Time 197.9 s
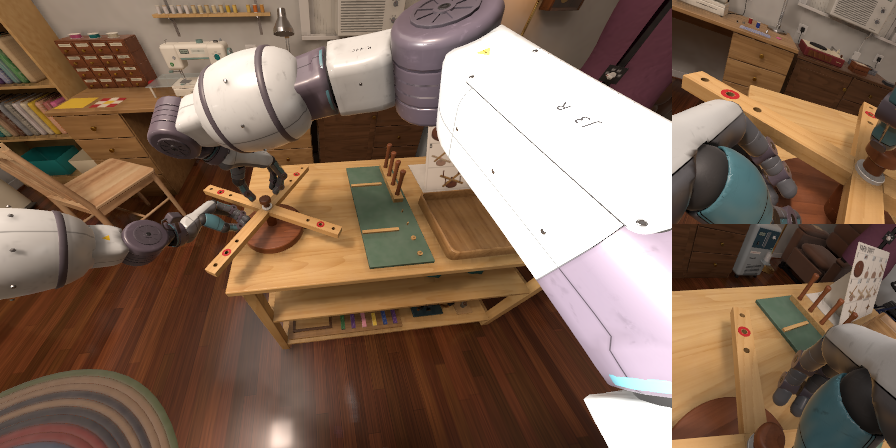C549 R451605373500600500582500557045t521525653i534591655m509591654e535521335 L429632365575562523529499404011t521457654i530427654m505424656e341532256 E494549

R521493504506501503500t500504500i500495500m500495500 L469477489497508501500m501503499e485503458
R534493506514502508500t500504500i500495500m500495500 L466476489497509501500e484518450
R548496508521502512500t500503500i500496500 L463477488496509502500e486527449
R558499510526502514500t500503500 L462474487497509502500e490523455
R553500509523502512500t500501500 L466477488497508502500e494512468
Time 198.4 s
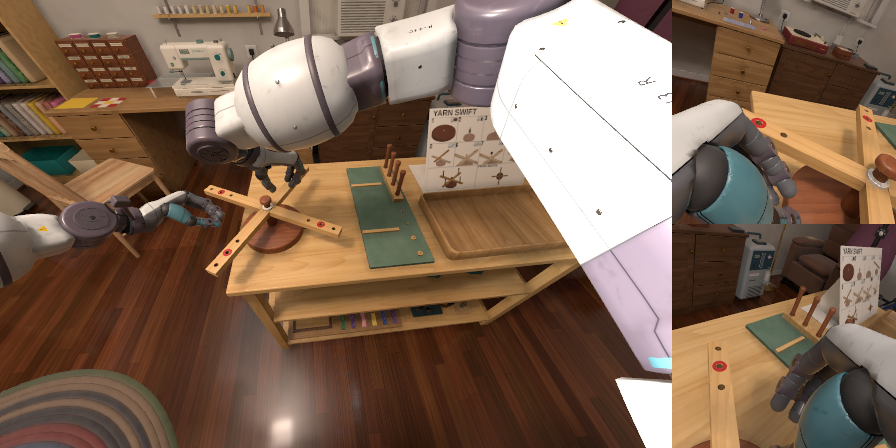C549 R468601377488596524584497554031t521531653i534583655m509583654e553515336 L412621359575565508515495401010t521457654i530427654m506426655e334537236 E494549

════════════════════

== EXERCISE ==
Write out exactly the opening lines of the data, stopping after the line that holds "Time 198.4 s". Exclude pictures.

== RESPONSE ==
Time 197.9 s
C549 R451605373500600500582500557045t521525653i534591655m509591654e535521335 L429632365575562523529499404011t521457654i530427654m505424656e341532256 E494549

R521493504506501503500t500504500i500495500m500495500 L469477489497508501500m501503499e485503458
R534493506514502508500t500504500i500495500m500495500 L466476489497509501500e484518450
R548496508521502512500t500503500i500496500 L463477488496509502500e486527449
R558499510526502514500t500503500 L462474487497509502500e490523455
R553500509523502512500t500501500 L466477488497508502500e494512468
Time 198.4 s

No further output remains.